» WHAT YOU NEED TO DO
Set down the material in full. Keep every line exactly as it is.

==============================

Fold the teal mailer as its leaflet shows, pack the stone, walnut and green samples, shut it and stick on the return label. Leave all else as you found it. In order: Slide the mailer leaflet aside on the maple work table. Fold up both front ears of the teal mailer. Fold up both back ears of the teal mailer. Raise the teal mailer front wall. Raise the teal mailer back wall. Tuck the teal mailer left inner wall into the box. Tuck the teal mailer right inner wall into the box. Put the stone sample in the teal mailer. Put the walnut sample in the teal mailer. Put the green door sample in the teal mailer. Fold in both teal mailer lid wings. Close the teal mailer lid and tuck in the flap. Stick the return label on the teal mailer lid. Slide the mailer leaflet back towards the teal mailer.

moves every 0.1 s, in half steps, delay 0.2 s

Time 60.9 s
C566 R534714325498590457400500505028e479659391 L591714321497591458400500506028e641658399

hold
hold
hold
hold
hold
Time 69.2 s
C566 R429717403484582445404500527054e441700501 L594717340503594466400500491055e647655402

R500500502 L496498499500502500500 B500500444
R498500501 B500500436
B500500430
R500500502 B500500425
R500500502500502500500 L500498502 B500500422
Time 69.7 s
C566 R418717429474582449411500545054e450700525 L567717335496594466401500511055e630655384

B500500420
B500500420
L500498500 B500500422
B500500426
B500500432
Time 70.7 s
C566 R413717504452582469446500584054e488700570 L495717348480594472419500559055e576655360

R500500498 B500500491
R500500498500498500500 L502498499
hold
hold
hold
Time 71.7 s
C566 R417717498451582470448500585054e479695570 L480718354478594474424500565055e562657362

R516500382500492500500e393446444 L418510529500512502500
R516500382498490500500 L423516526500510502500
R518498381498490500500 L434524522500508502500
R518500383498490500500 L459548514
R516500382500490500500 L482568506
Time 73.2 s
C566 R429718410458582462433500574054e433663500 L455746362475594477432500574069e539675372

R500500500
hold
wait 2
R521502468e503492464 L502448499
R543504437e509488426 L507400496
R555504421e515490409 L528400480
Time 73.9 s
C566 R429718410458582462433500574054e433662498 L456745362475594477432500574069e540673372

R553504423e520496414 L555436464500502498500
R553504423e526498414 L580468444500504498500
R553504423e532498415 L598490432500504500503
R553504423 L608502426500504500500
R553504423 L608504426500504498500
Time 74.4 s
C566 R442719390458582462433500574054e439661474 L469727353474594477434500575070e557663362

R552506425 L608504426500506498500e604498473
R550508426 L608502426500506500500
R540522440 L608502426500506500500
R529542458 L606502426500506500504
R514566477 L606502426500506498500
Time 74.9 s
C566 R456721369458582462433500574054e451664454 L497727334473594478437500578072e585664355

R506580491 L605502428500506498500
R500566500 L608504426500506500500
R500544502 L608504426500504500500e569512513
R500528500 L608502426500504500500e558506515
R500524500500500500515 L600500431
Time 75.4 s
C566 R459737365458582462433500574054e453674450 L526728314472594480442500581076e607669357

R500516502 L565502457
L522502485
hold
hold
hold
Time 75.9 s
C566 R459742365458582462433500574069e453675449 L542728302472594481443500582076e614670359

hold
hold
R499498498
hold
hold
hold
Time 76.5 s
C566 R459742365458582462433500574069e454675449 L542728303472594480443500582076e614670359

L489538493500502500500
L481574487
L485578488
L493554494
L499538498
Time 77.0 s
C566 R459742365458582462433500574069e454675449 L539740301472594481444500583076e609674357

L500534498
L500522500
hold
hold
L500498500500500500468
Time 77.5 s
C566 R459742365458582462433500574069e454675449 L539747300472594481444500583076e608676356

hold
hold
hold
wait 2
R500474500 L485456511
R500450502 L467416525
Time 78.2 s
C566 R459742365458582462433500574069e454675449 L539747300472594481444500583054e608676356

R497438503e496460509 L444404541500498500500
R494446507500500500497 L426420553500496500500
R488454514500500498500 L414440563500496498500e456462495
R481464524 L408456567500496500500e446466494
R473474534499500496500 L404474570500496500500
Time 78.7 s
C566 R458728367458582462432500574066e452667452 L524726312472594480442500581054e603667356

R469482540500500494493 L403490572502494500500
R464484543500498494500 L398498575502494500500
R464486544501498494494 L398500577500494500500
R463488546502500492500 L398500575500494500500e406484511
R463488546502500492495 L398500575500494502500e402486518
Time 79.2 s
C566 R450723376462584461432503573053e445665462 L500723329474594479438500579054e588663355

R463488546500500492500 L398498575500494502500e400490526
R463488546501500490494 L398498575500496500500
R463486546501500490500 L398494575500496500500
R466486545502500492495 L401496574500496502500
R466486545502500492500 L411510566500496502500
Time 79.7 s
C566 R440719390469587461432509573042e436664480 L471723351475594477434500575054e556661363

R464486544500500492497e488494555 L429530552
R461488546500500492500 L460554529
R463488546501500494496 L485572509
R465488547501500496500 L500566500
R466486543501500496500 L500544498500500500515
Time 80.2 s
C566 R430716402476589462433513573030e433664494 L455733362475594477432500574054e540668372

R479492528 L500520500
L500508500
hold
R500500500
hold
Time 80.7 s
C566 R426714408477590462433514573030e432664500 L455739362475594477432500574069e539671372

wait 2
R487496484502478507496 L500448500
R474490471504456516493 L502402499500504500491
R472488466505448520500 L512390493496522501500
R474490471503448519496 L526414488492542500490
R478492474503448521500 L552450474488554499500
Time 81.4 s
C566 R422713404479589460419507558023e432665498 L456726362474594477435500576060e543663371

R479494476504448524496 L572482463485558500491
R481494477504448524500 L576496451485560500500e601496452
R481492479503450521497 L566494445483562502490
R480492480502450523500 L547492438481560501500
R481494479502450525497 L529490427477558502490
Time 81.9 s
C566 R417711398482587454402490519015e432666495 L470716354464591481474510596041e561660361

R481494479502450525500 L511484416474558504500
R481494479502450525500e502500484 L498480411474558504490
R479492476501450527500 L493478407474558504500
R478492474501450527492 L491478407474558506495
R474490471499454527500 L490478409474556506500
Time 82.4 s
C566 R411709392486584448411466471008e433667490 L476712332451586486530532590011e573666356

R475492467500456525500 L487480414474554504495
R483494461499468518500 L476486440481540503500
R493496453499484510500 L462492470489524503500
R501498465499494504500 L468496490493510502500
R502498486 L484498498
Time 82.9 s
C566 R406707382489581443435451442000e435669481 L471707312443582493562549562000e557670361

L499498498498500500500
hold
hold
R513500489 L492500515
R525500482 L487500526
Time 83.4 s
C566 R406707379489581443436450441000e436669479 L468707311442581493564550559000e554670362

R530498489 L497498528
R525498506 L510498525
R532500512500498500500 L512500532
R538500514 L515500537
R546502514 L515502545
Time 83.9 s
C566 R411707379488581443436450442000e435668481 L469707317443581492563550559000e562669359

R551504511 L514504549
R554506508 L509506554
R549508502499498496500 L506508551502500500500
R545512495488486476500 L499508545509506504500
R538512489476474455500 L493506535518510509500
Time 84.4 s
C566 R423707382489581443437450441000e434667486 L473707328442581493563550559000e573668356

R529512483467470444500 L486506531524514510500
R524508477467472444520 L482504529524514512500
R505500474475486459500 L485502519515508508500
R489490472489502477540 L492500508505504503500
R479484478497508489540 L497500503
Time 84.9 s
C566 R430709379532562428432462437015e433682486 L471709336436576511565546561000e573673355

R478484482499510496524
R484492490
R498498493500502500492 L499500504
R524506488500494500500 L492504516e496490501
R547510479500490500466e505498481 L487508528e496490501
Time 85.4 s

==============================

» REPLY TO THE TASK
Fold the teal mailer as its leaflet shows, pack the stone, walnut and green samples, shut it and stick on the return label. Leave all else as you found it. In order: Slide the mailer leaflet aside on the maple work table. Fold up both front ears of the teal mailer. Fold up both back ears of the teal mailer. Raise the teal mailer front wall. Raise the teal mailer back wall. Tuck the teal mailer left inner wall into the box. Tuck the teal mailer right inner wall into the box. Put the stone sample in the teal mailer. Put the walnut sample in the teal mailer. Put the green door sample in the teal mailer. Fold in both teal mailer lid wings. Close the teal mailer lid and tuck in the flap. Stick the return label on the teal mailer lid. Slide the mailer leaflet back towards the teal mailer.

moves every 0.1 s, in half steps, delay 0.2 s

Time 60.9 s
C566 R534714325498590457400500505028e479659391 L591714321497591458400500506028e641658399

hold
hold
hold
hold
hold
Time 69.2 s
C566 R429717403484582445404500527054e441700501 L594717340503594466400500491055e647655402

R500500502 L496498499500502500500 B500500444
R498500501 B500500436
B500500430
R500500502 B500500425
R500500502500502500500 L500498502 B500500422
Time 69.7 s
C566 R418717429474582449411500545054e450700525 L567717335496594466401500511055e630655384

B500500420
B500500420
L500498500 B500500422
B500500426
B500500432
Time 70.7 s
C566 R413717504452582469446500584054e488700570 L495717348480594472419500559055e576655360

R500500498 B500500491
R500500498500498500500 L502498499
hold
hold
hold
Time 71.7 s
C566 R417717498451582470448500585054e479695570 L480718354478594474424500565055e562657362

R516500382500492500500e393446444 L418510529500512502500
R516500382498490500500 L423516526500510502500
R518498381498490500500 L434524522500508502500
R518500383498490500500 L459548514
R516500382500490500500 L482568506
Time 73.2 s
C566 R429718410458582462433500574054e433663500 L455746362475594477432500574069e539675372

R500500500
hold
wait 2
R521502468e503492464 L502448499
R543504437e509488426 L507400496
R555504421e515490409 L528400480
Time 73.9 s
C566 R429718410458582462433500574054e433662498 L456745362475594477432500574069e540673372

R553504423e520496414 L555436464500502498500
R553504423e526498414 L580468444500504498500
R553504423e532498415 L598490432500504500503
R553504423 L608502426500504500500
R553504423 L608504426500504498500
Time 74.4 s
C566 R442719390458582462433500574054e439661474 L469727353474594477434500575070e557663362

R552506425 L608504426500506498500e604498473
R550508426 L608502426500506500500
R540522440 L608502426500506500500
R529542458 L606502426500506500504
R514566477 L606502426500506498500
Time 74.9 s
C566 R456721369458582462433500574054e451664454 L497727334473594478437500578072e585664355

R506580491 L605502428500506498500
R500566500 L608504426500506500500
R500544502 L608504426500504500500e569512513
R500528500 L608502426500504500500e558506515
R500524500500500500515 L600500431
Time 75.4 s
C566 R459737365458582462433500574054e453674450 L526728314472594480442500581076e607669357

R500516502 L565502457
L522502485
hold
hold
hold
Time 75.9 s
C566 R459742365458582462433500574069e453675449 L542728302472594481443500582076e614670359

hold
hold
R499498498
hold
hold
hold
Time 76.5 s
C566 R459742365458582462433500574069e454675449 L542728303472594480443500582076e614670359

L489538493500502500500
L481574487
L485578488
L493554494
L499538498
Time 77.0 s
C566 R459742365458582462433500574069e454675449 L539740301472594481444500583076e609674357

L500534498
L500522500
hold
hold
L500498500500500500468
Time 77.5 s
C566 R459742365458582462433500574069e454675449 L539747300472594481444500583076e608676356

hold
hold
hold
wait 2
R500474500 L485456511
R500450502 L467416525
Time 78.2 s
C566 R459742365458582462433500574069e454675449 L539747300472594481444500583054e608676356

R497438503e496460509 L444404541500498500500
R494446507500500500497 L426420553500496500500
R488454514500500498500 L414440563500496498500e456462495
R481464524 L408456567500496500500e446466494
R473474534499500496500 L404474570500496500500
Time 78.7 s
C566 R458728367458582462432500574066e452667452 L524726312472594480442500581054e603667356

R469482540500500494493 L403490572502494500500
R464484543500498494500 L398498575502494500500
R464486544501498494494 L398500577500494500500
R463488546502500492500 L398500575500494500500e406484511
R463488546502500492495 L398500575500494502500e402486518
Time 79.2 s
C566 R450723376462584461432503573053e445665462 L500723329474594479438500579054e588663355

R463488546500500492500 L398498575500494502500e400490526
R463488546501500490494 L398498575500496500500
R463486546501500490500 L398494575500496500500
R466486545502500492495 L401496574500496502500
R466486545502500492500 L411510566500496502500
Time 79.7 s
C566 R440719390469587461432509573042e436664480 L471723351475594477434500575054e556661363

R464486544500500492497e488494555 L429530552
R461488546500500492500 L460554529
R463488546501500494496 L485572509
R465488547501500496500 L500566500
R466486543501500496500 L500544498500500500515
Time 80.2 s
C566 R430716402476589462433513573030e433664494 L455733362475594477432500574054e540668372

R479492528 L500520500
L500508500
hold
R500500500
hold
Time 80.7 s
C566 R426714408477590462433514573030e432664500 L455739362475594477432500574069e539671372

wait 2
R487496484502478507496 L500448500
R474490471504456516493 L502402499500504500491
R472488466505448520500 L512390493496522501500
R474490471503448519496 L526414488492542500490
R478492474503448521500 L552450474488554499500
Time 81.4 s
C566 R422713404479589460419507558023e432665498 L456726362474594477435500576060e543663371

R479494476504448524496 L572482463485558500491
R481494477504448524500 L576496451485560500500e601496452
R481492479503450521497 L566494445483562502490
R480492480502450523500 L547492438481560501500
R481494479502450525497 L529490427477558502490
Time 81.9 s
C566 R417711398482587454402490519015e432666495 L470716354464591481474510596041e561660361

R481494479502450525500 L511484416474558504500
R481494479502450525500e502500484 L498480411474558504490
R479492476501450527500 L493478407474558504500
R478492474501450527492 L491478407474558506495
R474490471499454527500 L490478409474556506500
Time 82.4 s
C566 R411709392486584448411466471008e433667490 L476712332451586486530532590011e573666356

R475492467500456525500 L487480414474554504495
R483494461499468518500 L476486440481540503500
R493496453499484510500 L462492470489524503500
R501498465499494504500 L468496490493510502500
R502498486 L484498498
Time 82.9 s
C566 R406707382489581443435451442000e435669481 L471707312443582493562549562000e557670361

L499498498498500500500
hold
hold
R513500489 L492500515
R525500482 L487500526
Time 83.4 s
C566 R406707379489581443436450441000e436669479 L468707311442581493564550559000e554670362

R530498489 L497498528
R525498506 L510498525
R532500512500498500500 L512500532
R538500514 L515500537
R546502514 L515502545
Time 83.9 s
C566 R411707379488581443436450442000e435668481 L469707317443581492563550559000e562669359

R551504511 L514504549
R554506508 L509506554
R549508502499498496500 L506508551502500500500
R545512495488486476500 L499508545509506504500
R538512489476474455500 L493506535518510509500
Time 84.4 s
C566 R423707382489581443437450441000e434667486 L473707328442581493563550559000e573668356

R529512483467470444500 L486506531524514510500
R524508477467472444520 L482504529524514512500
R505500474475486459500 L485502519515508508500
R489490472489502477540 L492500508505504503500
R479484478497508489540 L497500503
Time 84.9 s
C566 R430709379532562428432462437015e433682486 L471709336436576511565546561000e573673355

R478484482499510496524
R484492490
R498498493500502500492 L499500504
R524506488500494500500 L492504516e496490501
R547510479500490500466e505498481 L487508528e496490501
Time 85.4 s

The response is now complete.